Le Sénégal est en « panne sèche ». Depuis plusieurs semaines, la Banque africaine de développement (BAD) a fermé le robinet : plus aucun décaissement sur les 39 projets qu’elle finance dans le pays. En cause : un défaut de paiement de l’État sur des échéances arrivées à terme. Résultat : 1 630 milliards F CFA gelés, des chantiers vitaux suspendus et des agents sans salaire depuis trois mois.
Le gel : 1 630 milliards et 39 projets paralysés
L’alerte vient du quotidien _Les Échos_, dans son édition du mardi 21 avril 2026 : « depuis un certain moment, la Banque africaine de développement (BAD) a bloqué ses décaissements parce que l’État du Sénégal n’a pas payé ses échéances arrivées à terme ».

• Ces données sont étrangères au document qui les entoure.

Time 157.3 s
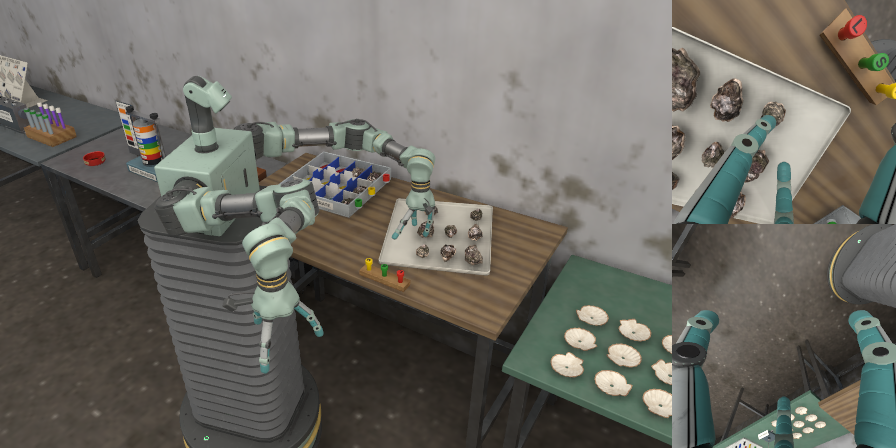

Le portefeuille de la BAD au Sénégal pèse 1 630 milliards F CFA pour 39 opérations actives au 30 juin 2024. Répartition : 30 % dans les transports, 20 % dans l’agriculture, 15 % dans le secteur financier, le reste dans l’énergie, l’eau-assainissement et les TIC. Sur ces 1 630 milliards, 1 550 milliards concernent le secteur public, soit 95 % des engagements.
Le blocage frappe donc l’essentiel des grands chantiers : infrastructures, électrification rurale, agropoles, hydraulique… Des projets « clés » aujourd’hui à l’arrêt.

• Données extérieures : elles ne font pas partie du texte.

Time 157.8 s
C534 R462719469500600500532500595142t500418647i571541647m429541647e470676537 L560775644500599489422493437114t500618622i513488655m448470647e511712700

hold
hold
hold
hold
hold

L’impact humain et économique : salaires impayés, entreprises asphyxiées
Premier dommage collatéral : les travailleurs. Les agents engagés sur les programmes BAD sont « sans salaire depuis plus de trois mois, avec tout ce que cela engendre sur le plan social ».

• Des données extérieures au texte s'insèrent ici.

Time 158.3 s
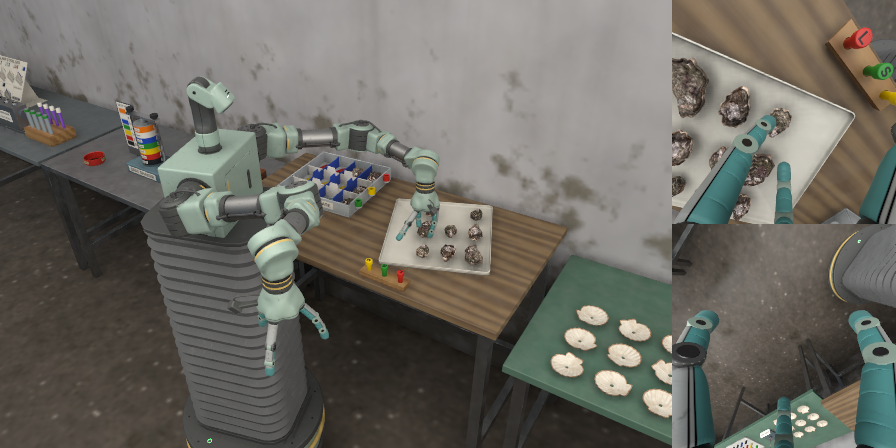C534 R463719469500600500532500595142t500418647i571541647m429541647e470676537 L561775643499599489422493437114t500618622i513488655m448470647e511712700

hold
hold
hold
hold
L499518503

Côté entreprises, le choc est « brutal ». Faute de paiements, elles ne peuvent plus exécuter les marchés obtenus. Certaines se sont lourdement endettées auprès des banques et se retrouvent dans une « situation encore pire ». Résultat : les chantiers accusent des retards en cascade, alors que le gouvernement prône une politique de « tolérance zéro » sur les délais. 2d658df1
Pourquoi ce blocage? La dette et les échéances non honorées
La BAD n’est pas le seul créancier inquiet. Le Sénégal traverse une zone de fortes turbulences financières depuis la révélation, fin 2024, d’une dette « cachée » de près de 7 milliards de dollars héritée du régime précédent. Le déficit budgétaire 2023, annoncé à 4,9 % du PIB, était en réalité de 12,3 %. La dette publique est passée de 99,65 % à *132 % du PIB fin 2024* selon le FMI et Dakar.
Dans ce contexte, la BAD applique ses règles : pas de décaissement si les contreparties ou les échéances ne sont pas honorées. Un problème récurrent pointé depuis des années : l’État peine à mobiliser sa contrepartie budgétaire. « Parfois, l’engagement est pris par le Sénégal, sans qu’il soit prévu dans le budget ». 236b
Un partenaire historique qui coupe les vivres
Le paradoxe est cruel. La BAD est « l’un des partenaires les plus importants en termes de coopération financière ». Depuis 1972, elle a approuvé 132 opérations pour plus de *2 470 milliards F CFA*. Rien qu’en 2024, son portefeuille actif atteignait 1 630 milliards.
Elle finance la souveraineté alimentaire, les chaînes de valeur, les infrastructures, l’énergie, l’eau… « La BAD contribue à la souveraineté alimentaire, au développement des chaînes de valeur, à la création d’emplois ». Couper ce flux, c’est couper un poumon du Plan Sénégal Émergent et de l’Agenda national de Transformation.
La riposte du gouvernement : financements souverains et APE
Face à l’étranglement, l’exécutif mise sur le « financement souverain ». Lors du Conseil des ministres du 15 avril 2026, le Premier ministre a indiqué l’option de financer en ressources endogènes des segments clés : énergie, hydraulique, agropoles, portuaire, aéroportuaire.
La réussite de l’Appel public à l’Épargne (APE) conforte cette stratégie : 450 milliards F CFA mobilisés, soit 150 milliards de plus que l’objectif initial de 300 milliards. En 2025, Dakar a levé 2 225 milliards sur les marchés des titres publics de l’UEMOA et 1 779 milliards via quatre APE. Pour 2026, l’État prévoit d’emprunter 4 132 milliards, dont 2 752 milliards sur les marchés et 1 200 milliards par APE.